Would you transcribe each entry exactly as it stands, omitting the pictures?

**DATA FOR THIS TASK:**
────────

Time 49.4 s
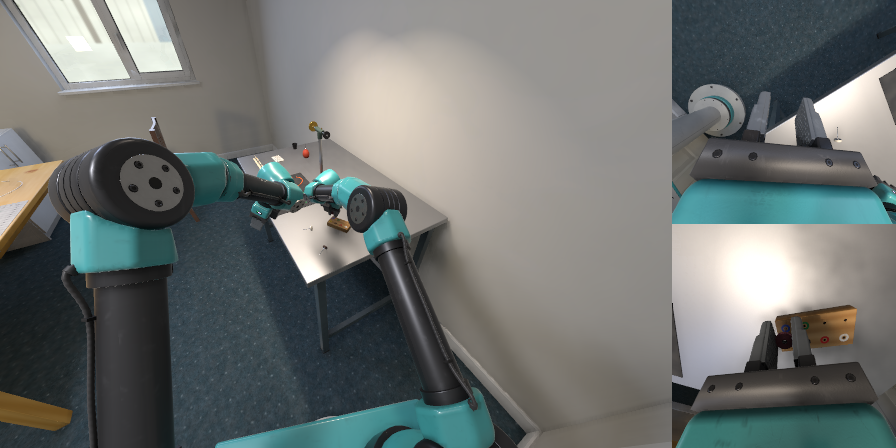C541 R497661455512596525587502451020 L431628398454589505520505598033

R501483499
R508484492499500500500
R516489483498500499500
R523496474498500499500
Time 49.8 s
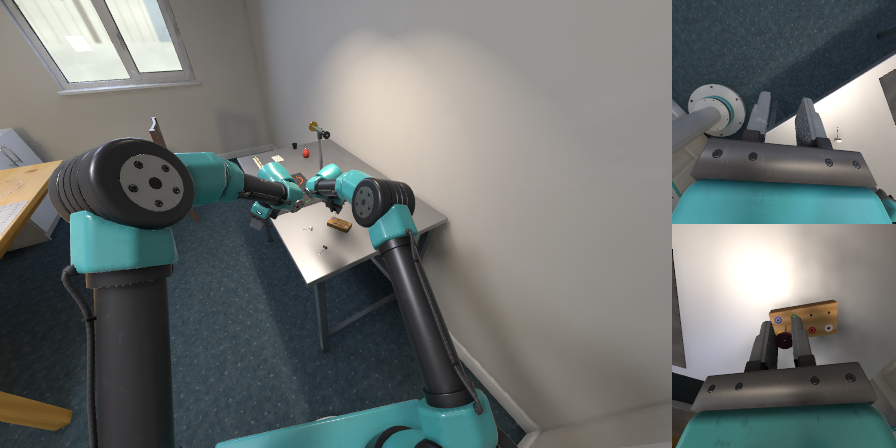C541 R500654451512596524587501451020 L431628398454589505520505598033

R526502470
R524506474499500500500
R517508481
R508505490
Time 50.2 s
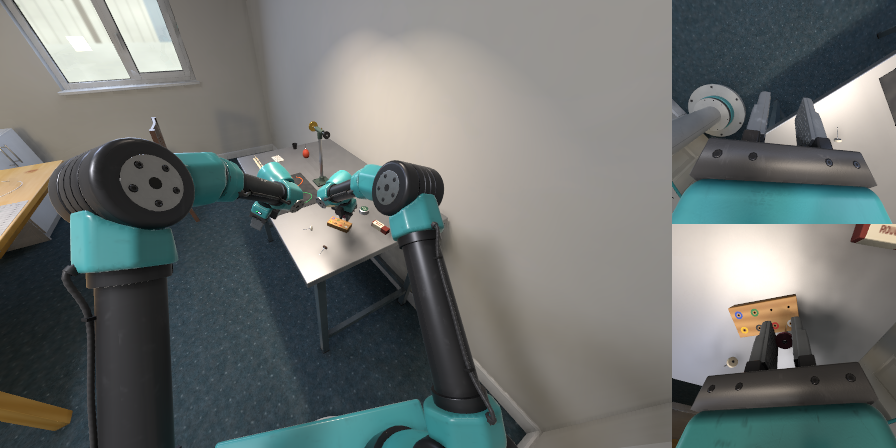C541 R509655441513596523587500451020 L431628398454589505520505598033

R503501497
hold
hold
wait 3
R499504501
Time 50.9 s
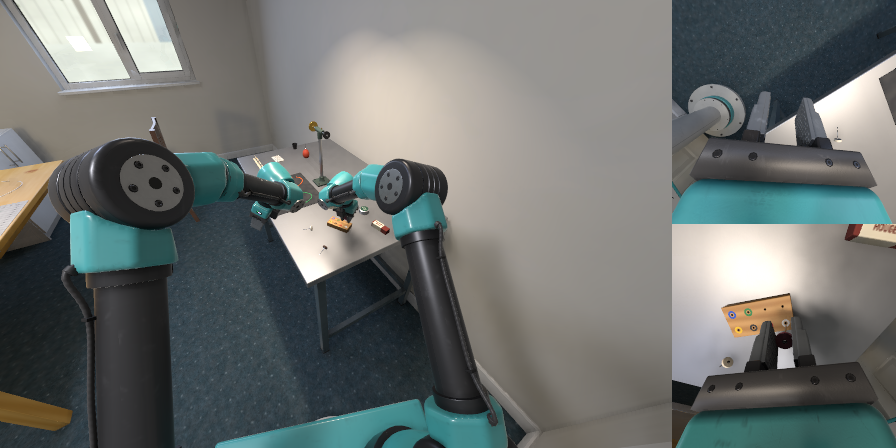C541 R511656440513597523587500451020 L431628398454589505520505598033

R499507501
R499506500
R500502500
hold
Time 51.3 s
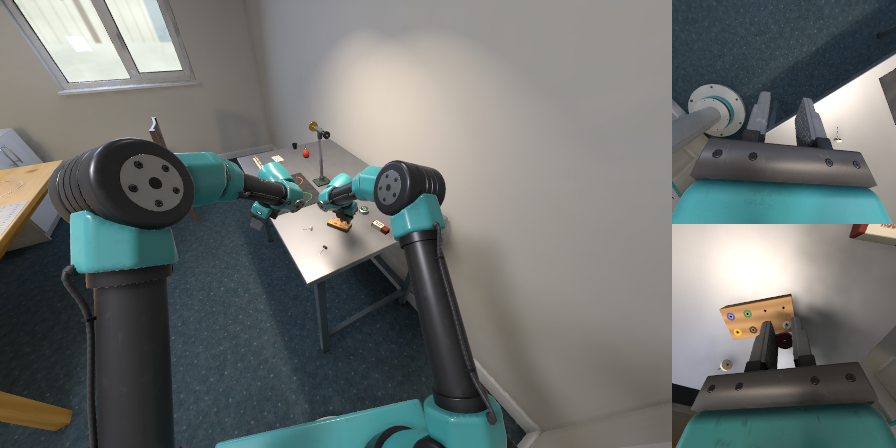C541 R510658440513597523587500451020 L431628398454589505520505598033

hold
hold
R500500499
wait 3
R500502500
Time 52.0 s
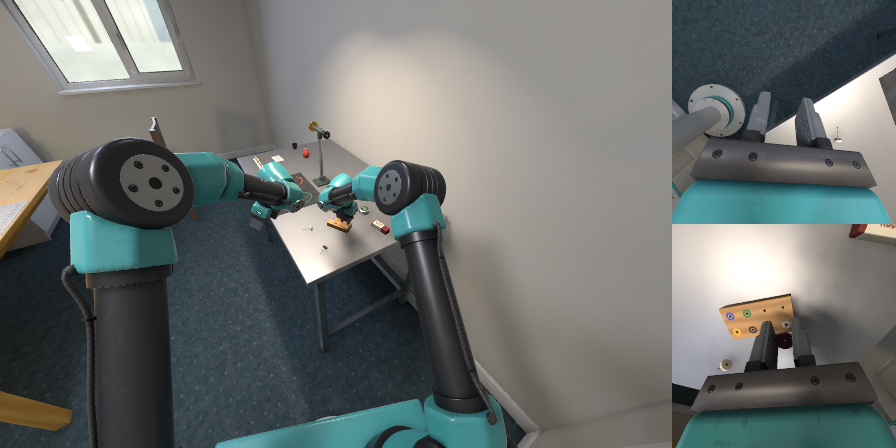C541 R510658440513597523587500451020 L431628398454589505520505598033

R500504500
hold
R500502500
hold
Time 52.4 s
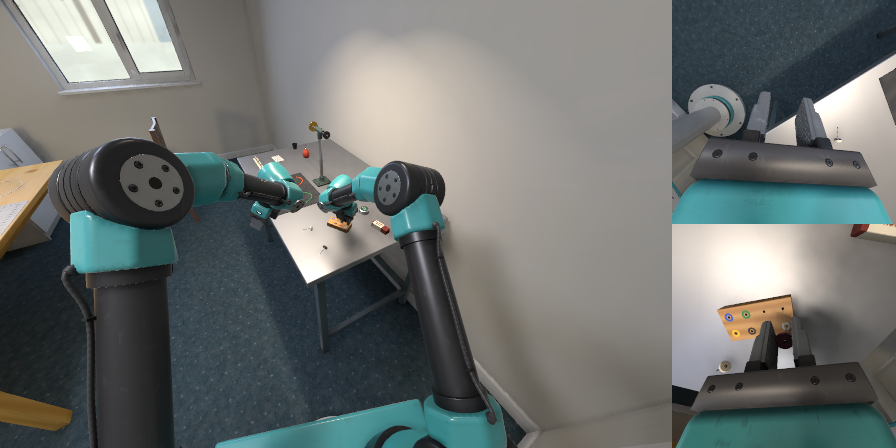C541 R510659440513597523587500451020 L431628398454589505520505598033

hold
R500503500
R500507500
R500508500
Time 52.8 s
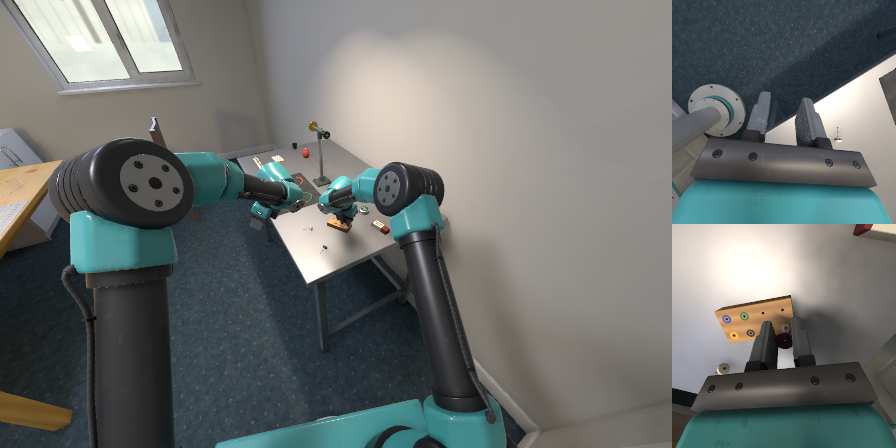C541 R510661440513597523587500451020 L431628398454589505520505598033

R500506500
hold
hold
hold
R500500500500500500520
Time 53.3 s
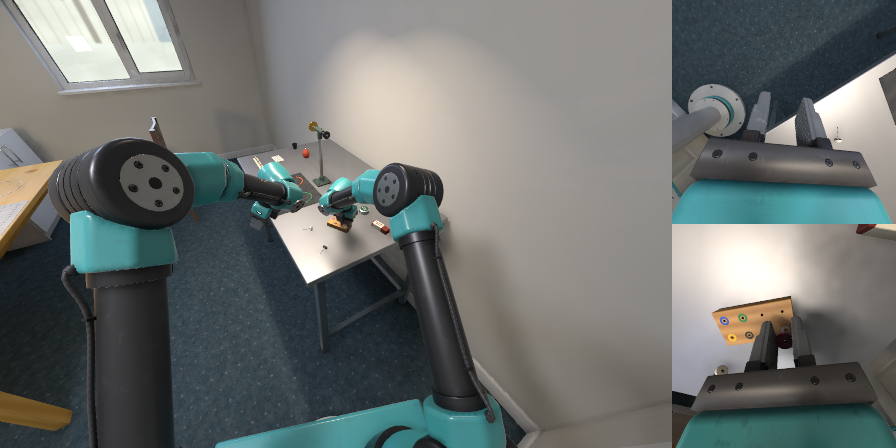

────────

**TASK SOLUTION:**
Time 49.4 s
C541 R497661455512596525587502451020 L431628398454589505520505598033

R501483499
R508484492499500500500
R516489483498500499500
R523496474498500499500
Time 49.8 s
C541 R500654451512596524587501451020 L431628398454589505520505598033

R526502470
R524506474499500500500
R517508481
R508505490
Time 50.2 s
C541 R509655441513596523587500451020 L431628398454589505520505598033

R503501497
hold
hold
wait 3
R499504501
Time 50.9 s
C541 R511656440513597523587500451020 L431628398454589505520505598033

R499507501
R499506500
R500502500
hold
Time 51.3 s
C541 R510658440513597523587500451020 L431628398454589505520505598033

hold
hold
R500500499
wait 3
R500502500
Time 52.0 s
C541 R510658440513597523587500451020 L431628398454589505520505598033

R500504500
hold
R500502500
hold
Time 52.4 s
C541 R510659440513597523587500451020 L431628398454589505520505598033

hold
R500503500
R500507500
R500508500
Time 52.8 s
C541 R510661440513597523587500451020 L431628398454589505520505598033

R500506500
hold
hold
hold
R500500500500500500520
Time 53.3 s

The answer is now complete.